The paper entitled “Optimal Energy Dispatch Controller for Fuel Cell-Integrated Multi-Zone Building” outlines the potential energy benefits of an optimized energy dispatch controller to operate fuel cells when integrated into buildings. In particular, the controller utilizes the model-based control approach to manage the heat and electricity generated by the fuel cells in order to minimize the energy costs of buildings as well as providing grid services. The performance of optimized dispatch controllers is evaluated for two building types, a hotel and an office located in Baltimore, MD. The analysis indicates that the optimized controller could save up to 19% in energy costs compared to the baseline cases with no fuel cells. These savings, as well as the grid services of the energy dispatch controller, depend on several factors including fuel prices, fuel cell capacity, heating and cooling equipment, and load forecasting accuracy.

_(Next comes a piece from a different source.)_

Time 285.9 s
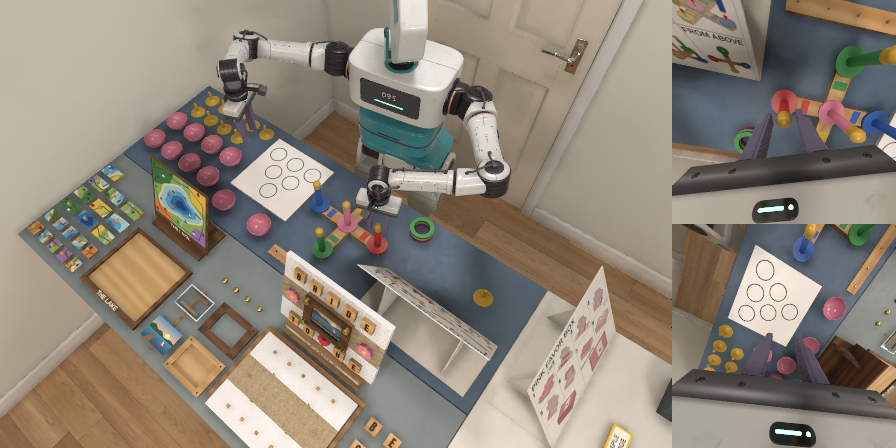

The paper “A Framework for Optimal Placement of Rooftop PV: Maximizing Solar Production and Operational Cost Savings in Residential Communities” demonstrates a model-based analysis approach for optimally placing rooftop PV systems for residential buildings and communities. The analysis framework accounts for the shading effects on the rooftop PV panels, the energy use profiles of buildings, and utility rate structures. The optimal placement of rootop PV systems is determined to maximize the PV power generation as well as to minimize energy costs for individual buildings and entire communities. The analysis framework is applied to optimally place rooftop PV panels in a residential community to be constructed in Fort Collins, CO. The analysis indicates that the community can save up to 23% in energy costs and shift the PV generation toward the afternoon utility peak hours when the PV arrays are optimally placed compared to the baseline case.

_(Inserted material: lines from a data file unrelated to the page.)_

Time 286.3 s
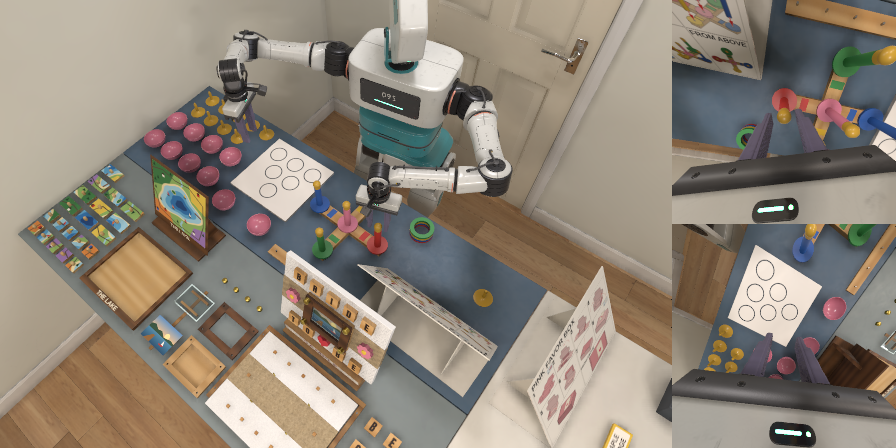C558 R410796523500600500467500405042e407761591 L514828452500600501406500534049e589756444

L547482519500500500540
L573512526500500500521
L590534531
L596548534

We hope these papers will provide examples of technologies and approaches to make buildings energy efficient with integrated renewable power generation technologies, making them capable of effectively interacting with the grid to achieve the ultimate objective of minimizing overall energy consumption and lowering carbon emissions.

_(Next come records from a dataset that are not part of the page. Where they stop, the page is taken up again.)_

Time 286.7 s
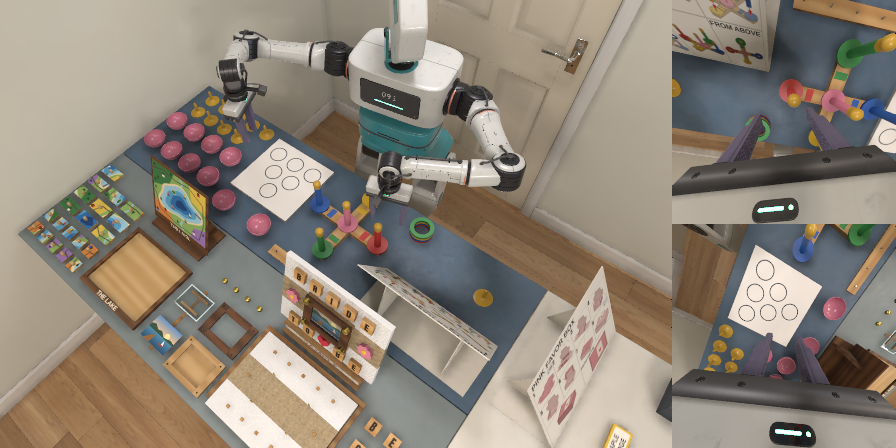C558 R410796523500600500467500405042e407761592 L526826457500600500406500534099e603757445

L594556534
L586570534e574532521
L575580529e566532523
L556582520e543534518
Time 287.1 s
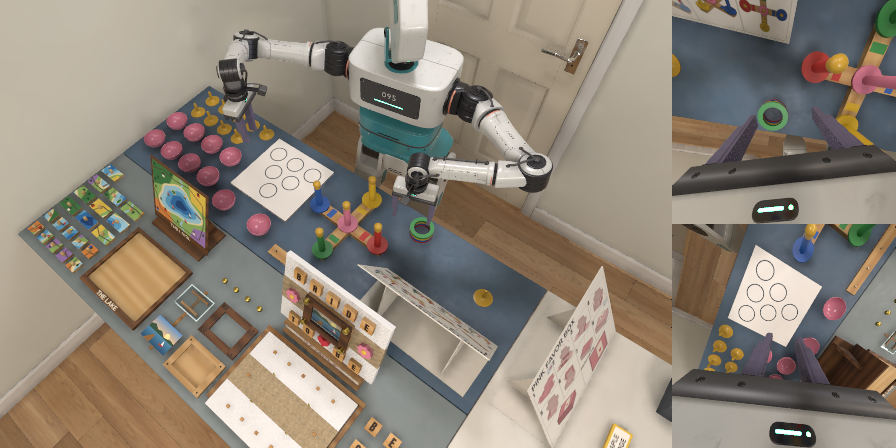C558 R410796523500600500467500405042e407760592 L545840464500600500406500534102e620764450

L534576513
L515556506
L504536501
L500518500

Editors for the GEB Special Issue.
Conflict of Interest
There are no conflicts of interest.
Data Availability Statement
The data sets generated and supporting the findings of this article are obtainable from the corresponding author upon reasonable request. The authors attest that all data for this study are included in the paper. Data provided by a third party are listed in Acknowledgement. No data, models, or code were generated or used for this paper.